Without limitation on the foregoing provisions of this letter agreement, the Company will control all proceedings taken in connection with such contest and, at its sole option, may pursue or forgo any and all administrative appeals, proceedings, hearings and conferences with the taxing authority in respect of such claim and may, at its sole option, either direct you to pay the tax claimed and sue for a refund or contest the claim in any permissible manner, and you agree to prosecute such contest to a determination before any administrative tribunal, in a court of initial

jurisdiction and in one or more appellate courts, as the Company shall determine and specify in writing to you; provided, however, that if the Company directs you to pay such claim and sue for a refund, the Company will advance the amount of such payment to you, on an interest-free basis, and will indemnify and hold you harmless, on an after-tax basis, from any Excise Tax or income tax (including interest or penalties with respect thereto) imposed with respect to such advance or with respect to any imputed income with respect to such advance; and, provided, further, however, that any extension of the statute of limitations relating to payment of taxes for your taxable year with respect to which such contested amount is claimed to be due is limited solely to such contested amount. Furthermore, the Company’s control of the contest will be limited to issues with respect to which a Gross-Up Payment would be payable hereunder and you will be entitled to settle or contest, as the case may be, any other issue raised by the Internal Revenue Service or any other taxing authority.

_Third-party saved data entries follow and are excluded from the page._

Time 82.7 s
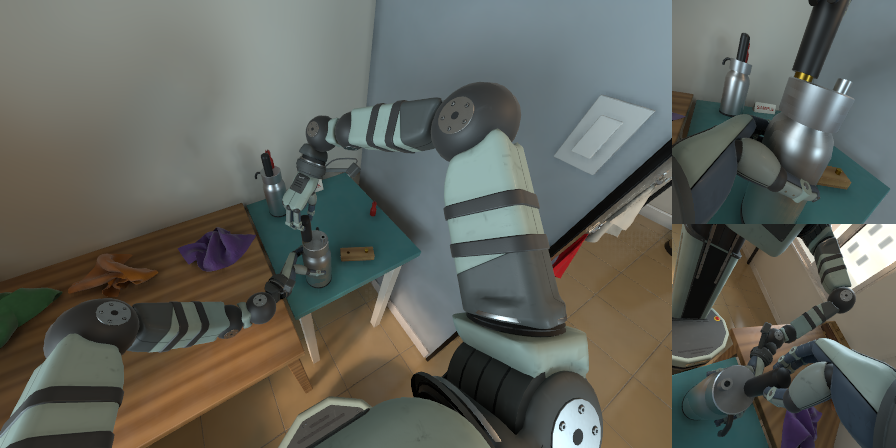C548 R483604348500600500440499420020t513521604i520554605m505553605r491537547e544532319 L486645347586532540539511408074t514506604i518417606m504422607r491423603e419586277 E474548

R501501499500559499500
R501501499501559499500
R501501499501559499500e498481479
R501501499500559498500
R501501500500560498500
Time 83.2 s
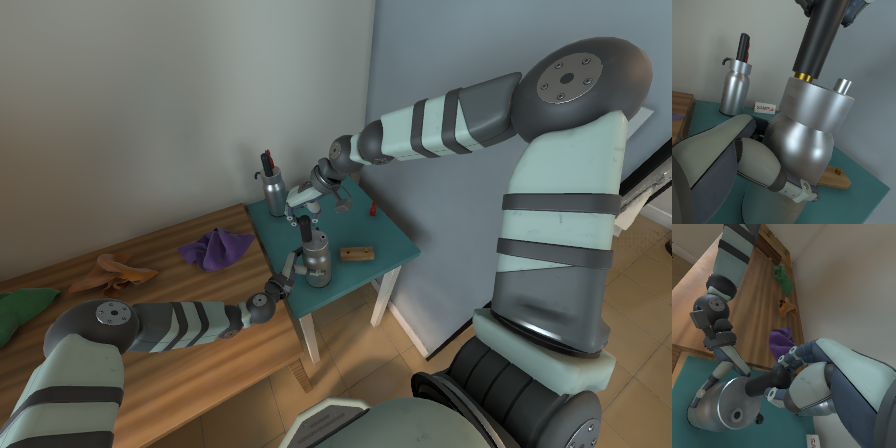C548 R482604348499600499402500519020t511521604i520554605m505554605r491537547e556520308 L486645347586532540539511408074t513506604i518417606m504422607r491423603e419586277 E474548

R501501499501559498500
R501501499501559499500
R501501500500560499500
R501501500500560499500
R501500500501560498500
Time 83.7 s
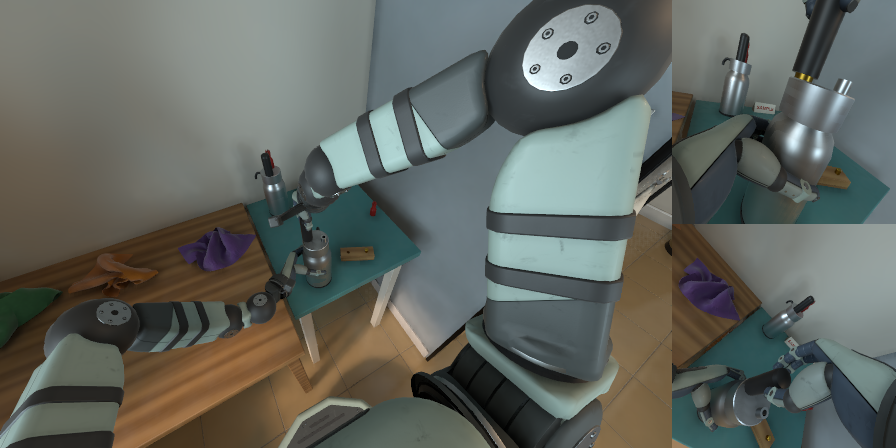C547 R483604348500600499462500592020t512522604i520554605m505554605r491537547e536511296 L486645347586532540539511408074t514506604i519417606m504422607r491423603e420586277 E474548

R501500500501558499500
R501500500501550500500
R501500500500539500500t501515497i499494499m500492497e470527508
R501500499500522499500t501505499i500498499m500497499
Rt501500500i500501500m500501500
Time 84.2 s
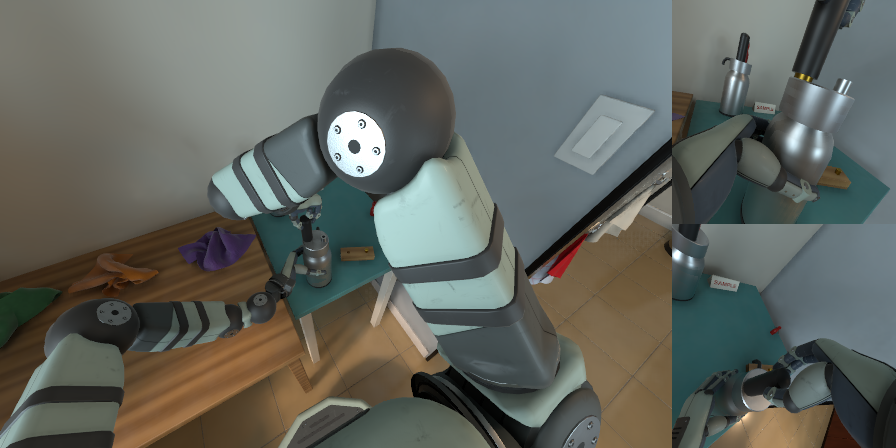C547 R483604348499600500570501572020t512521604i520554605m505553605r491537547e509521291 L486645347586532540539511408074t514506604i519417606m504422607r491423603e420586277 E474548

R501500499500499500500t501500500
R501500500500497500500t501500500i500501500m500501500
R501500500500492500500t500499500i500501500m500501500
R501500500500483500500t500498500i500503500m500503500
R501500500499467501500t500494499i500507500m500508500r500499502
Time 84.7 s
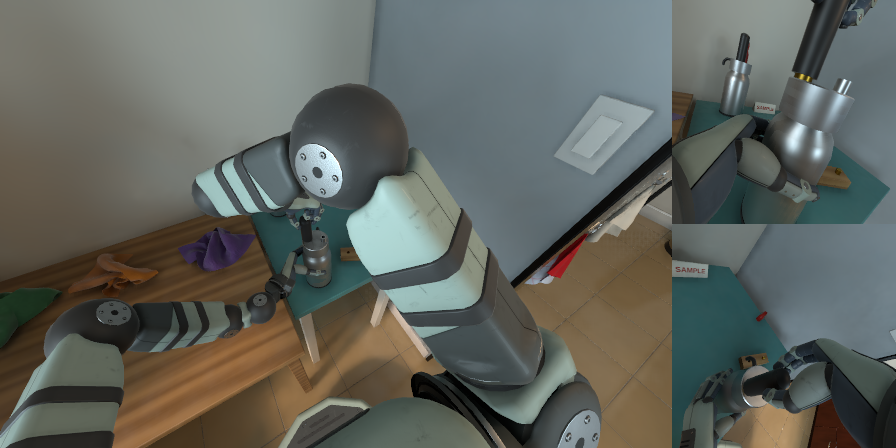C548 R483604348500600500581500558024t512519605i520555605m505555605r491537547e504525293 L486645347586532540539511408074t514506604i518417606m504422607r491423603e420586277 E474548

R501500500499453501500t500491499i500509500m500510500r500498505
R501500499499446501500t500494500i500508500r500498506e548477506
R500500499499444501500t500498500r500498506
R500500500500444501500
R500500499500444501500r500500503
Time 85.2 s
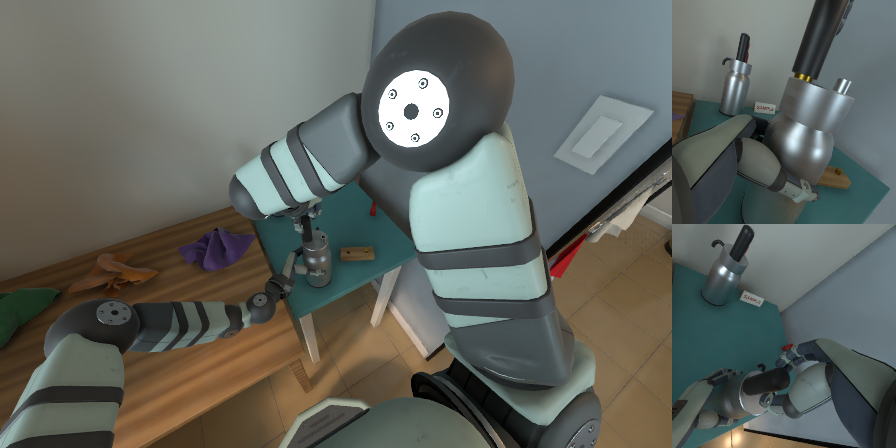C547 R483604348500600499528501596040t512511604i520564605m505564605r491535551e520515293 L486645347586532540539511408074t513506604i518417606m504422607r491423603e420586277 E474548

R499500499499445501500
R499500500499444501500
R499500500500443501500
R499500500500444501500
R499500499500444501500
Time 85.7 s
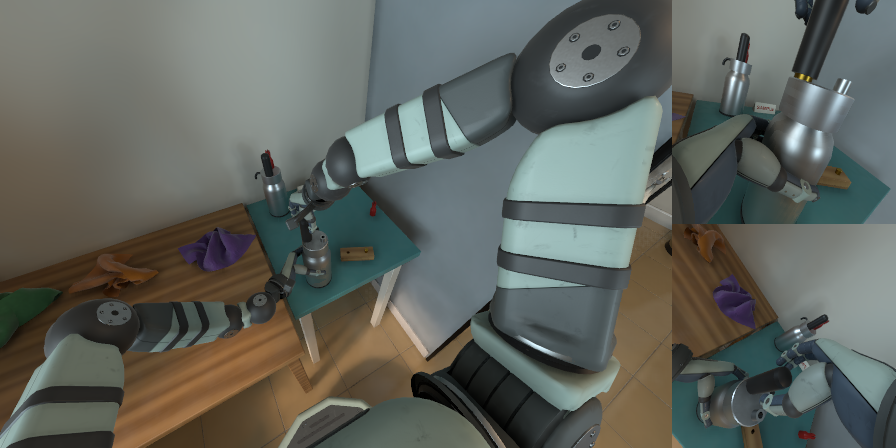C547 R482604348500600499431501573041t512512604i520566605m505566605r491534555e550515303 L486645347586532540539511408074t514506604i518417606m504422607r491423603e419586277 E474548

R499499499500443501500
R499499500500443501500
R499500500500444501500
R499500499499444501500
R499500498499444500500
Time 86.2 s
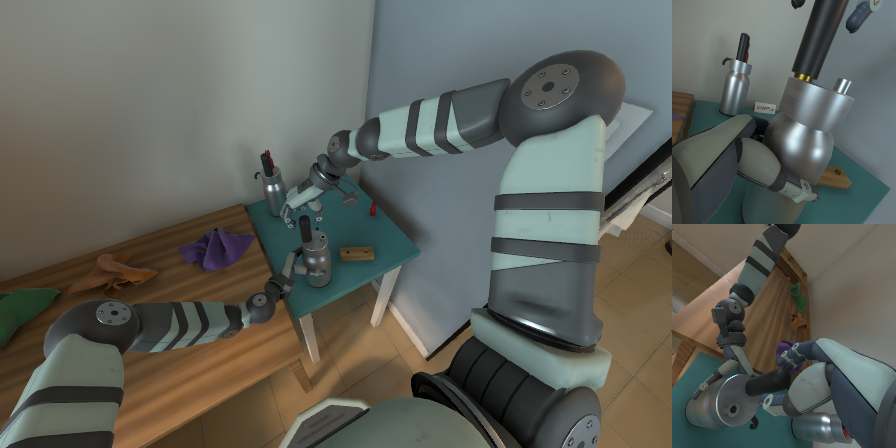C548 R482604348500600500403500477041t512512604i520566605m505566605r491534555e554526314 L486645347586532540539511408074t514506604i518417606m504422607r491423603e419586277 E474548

No provision of this letter agreement may be modified, waived or discharged unless such waiver, modification or discharge is agreed to in writing and signed by you and such officer as may be specifically designated by the Board of Directors of the Company. This letter agreement shall be binding on any successor to the Company, including, without limitation, the Surviving Corporation (as defined in the Merger Agreement). This letter agreement constitutes the entire understanding of the parties hereto with respect to any Excise Tax and supersedes all prior arrangements and understandings regarding same, including, without limitation, any provision of your employment agreement with the Company regarding Excise Tax and any provision of the Separation Benefits Plan regarding Excise Tax. The validity, interpretation, construction and performance of this letter agreement shall be governed by the laws of the State of California without regard to its conflicts of law principles. This letter agreement may be executed in counterparts, each of which shall be deemed to be an original but all of which together shall constitute one and the same instrument. The invalidity or unenforceability of any provision of this letter agreement shall not affect the validity or enforceability of any other provision of this letter agreement, which shall remain in full force and effect. This letter agreement shall be deemed effective immediately upon your signature hereto, provided, that if the Merger Agreement is terminated without the consummation of the transactions contemplated thereby, this letter agreement shall immediately terminate.